PRAISE THE LORD AND PASS THE DAINTIES!

“Oh, taste and see that the Lord is good!”    Psalm 34:8

We drank toasts, and I made a speech, telling them that He who was present at the marriage feast of Cana in Galilee was with them in their innocent mirth; that it was the bounty of the great God which had provided their dainties for them so abundantly.”      

The Right Reverend Thomas Nettleship Staley, first Episcopal Bishop of Hawaii, reflecting on his first Luau, as guest of King Kamehameha IV.

 

Here on the garden island of Kauai where I live, dainties abound. They’re delicious reminders of God’s goodness and blessing. For those unfamiliar with the King’s English, a dainty is not just something frilly you wear underneath your clothes. It’s a delicacy, something pleasing to the taste buds, beautiful and satisfying, a savory morsel reflecting God’s love.

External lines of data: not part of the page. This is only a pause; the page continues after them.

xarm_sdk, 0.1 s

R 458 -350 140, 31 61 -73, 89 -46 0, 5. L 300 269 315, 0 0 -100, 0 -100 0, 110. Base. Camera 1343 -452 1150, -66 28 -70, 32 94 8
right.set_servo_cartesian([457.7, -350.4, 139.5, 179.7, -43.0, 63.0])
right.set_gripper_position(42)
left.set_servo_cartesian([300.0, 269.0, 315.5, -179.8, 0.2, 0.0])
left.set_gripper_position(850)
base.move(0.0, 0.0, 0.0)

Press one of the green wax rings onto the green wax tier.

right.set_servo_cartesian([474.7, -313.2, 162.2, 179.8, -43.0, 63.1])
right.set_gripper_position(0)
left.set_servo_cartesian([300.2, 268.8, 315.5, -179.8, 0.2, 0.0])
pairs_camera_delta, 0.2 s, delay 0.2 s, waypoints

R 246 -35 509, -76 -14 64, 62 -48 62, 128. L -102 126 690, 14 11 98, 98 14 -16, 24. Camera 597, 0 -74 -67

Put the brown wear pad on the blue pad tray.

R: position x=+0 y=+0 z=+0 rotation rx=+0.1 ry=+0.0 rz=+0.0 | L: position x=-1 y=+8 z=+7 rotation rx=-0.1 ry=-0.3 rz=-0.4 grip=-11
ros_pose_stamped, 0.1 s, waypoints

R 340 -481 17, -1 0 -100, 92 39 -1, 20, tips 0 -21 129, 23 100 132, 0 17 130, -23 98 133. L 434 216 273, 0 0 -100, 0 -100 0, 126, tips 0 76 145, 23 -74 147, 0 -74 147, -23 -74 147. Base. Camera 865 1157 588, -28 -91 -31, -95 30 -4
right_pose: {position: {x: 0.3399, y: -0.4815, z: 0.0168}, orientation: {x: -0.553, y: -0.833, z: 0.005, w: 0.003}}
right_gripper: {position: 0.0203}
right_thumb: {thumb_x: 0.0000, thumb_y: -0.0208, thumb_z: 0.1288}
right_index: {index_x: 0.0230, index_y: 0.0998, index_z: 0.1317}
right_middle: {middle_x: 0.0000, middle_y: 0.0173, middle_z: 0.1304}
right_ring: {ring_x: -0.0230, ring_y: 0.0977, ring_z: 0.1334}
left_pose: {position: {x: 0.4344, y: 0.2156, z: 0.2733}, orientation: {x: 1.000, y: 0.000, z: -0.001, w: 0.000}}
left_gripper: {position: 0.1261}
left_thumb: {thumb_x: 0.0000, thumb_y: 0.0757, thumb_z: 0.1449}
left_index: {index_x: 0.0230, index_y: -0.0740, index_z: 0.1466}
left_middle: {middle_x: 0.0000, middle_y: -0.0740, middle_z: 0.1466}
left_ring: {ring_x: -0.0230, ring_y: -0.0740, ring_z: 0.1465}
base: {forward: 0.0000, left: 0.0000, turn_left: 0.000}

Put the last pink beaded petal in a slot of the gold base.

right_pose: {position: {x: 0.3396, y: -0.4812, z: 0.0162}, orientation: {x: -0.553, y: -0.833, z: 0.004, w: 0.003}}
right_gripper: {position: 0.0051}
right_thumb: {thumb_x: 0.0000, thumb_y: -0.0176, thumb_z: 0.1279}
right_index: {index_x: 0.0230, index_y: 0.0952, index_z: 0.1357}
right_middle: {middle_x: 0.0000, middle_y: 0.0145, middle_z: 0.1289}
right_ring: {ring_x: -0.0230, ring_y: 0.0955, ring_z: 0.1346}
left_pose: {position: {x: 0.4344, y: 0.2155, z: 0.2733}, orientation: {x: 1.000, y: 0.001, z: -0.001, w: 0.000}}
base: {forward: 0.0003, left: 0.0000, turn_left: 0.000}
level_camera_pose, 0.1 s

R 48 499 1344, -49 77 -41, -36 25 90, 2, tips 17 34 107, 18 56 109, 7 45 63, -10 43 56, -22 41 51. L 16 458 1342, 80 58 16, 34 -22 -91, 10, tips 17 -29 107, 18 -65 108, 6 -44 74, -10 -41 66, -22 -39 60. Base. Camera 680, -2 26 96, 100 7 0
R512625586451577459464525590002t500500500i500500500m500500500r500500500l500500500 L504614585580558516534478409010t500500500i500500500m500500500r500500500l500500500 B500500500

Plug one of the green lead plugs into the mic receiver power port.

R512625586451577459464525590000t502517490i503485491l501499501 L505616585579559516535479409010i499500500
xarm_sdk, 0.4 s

Sometimes religion gets it all wrong. Take the earliest Protestant missionaries to Hawaii, for example.  They preached a religion of scarcity, a God who constricted rather than liberated, a creation that was to be avoided rather than enjoyed.  If it was fun, it must be of the devil, if it was good then it must be bad, these confused souls seemed to suggest.

In 1862 along came the first Anglican Bishop Thomas “I’ll toast to that” Staley, representing a religion that was born of Celtic roots on distant islands. At his farewell sermon in Westminster Abbey in London he pointed out that the skin God put on us is not a “crust” to protect us against the enjoyment of daily life, and that religion was never designed to make “innocent pleasures” the less or to crush one’s natural instincts. Then he told the story of Jesus’ first miracle turning water into wine at a wedding feast in Cana of Galilee. At his first sermon in Honolulu he said that Christianity is not sourness and taboo, that God would have us use thankfully all the gifts given to us, which is true “temperance.”  Then he told the story of Jesus’ first miracle turning water into wine at a wedding feast in Cana of Galilee. At his first Luau, he spoke fondly of arriving by horseback, observing a new wave phenomenon called “surf-riding” and described a feast of “every kind of dainty” including fish, pork, poi and refreshing tropical beverages.  Then began dancing, the bishop said, marked by “grace and propriety”, no doubt to reassure any crusty puritan who might object on religious grounds. Finally, he told the story of Jesus’ first miracle turning water into wine at a wedding feast in Cana of Galilee. He sure liked that story!

The good bishop got it right. On every day of Creation, our good God looked over all that He had made and said: “Oooh, that’s good. That’s real good!”  This more accurate and emphatic rendering of the original Hebrew suggests that God hallows everything that God has made. And that religion, if it is true religion, tastes good.  Such “dainty dogma“ does not disallow for facets of religion that are demanding and challenging. But it does suggest that religion, at least envisioned by the God who created our desire to be religious, is not just another bitter pill to swallow. And that the more we enjoy God’s good gifts, the more likely we will share them with others.

Taste and see that the Lord is good. Praise the Lord and pass the dainties!